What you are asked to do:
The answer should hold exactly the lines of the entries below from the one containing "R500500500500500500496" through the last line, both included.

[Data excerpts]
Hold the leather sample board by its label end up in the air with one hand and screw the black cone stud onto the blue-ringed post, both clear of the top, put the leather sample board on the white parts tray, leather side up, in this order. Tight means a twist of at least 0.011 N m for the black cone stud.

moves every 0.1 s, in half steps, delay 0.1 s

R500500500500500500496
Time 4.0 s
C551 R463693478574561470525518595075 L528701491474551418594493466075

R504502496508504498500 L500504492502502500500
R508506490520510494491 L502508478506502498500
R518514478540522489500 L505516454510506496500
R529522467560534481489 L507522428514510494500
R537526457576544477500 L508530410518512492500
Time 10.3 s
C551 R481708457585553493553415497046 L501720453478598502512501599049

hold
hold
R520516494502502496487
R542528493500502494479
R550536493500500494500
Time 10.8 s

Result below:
R500500500500500500496
Time 4.0 s
C551 R463693478574561470525518595075 L528701491474551418594493466075

R504502496508504498500 L500504492502502500500
R508506490520510494491 L502508478506502498500
R518514478540522489500 L505516454510506496500
R529522467560534481489 L507522428514510494500
R537526457576544477500 L508530410518512492500
Time 10.3 s
C551 R481708457585553493553415497046 L501720453478598502512501599049

hold
hold
R520516494502502496487
R542528493500502494479
R550536493500500494500
Time 10.8 s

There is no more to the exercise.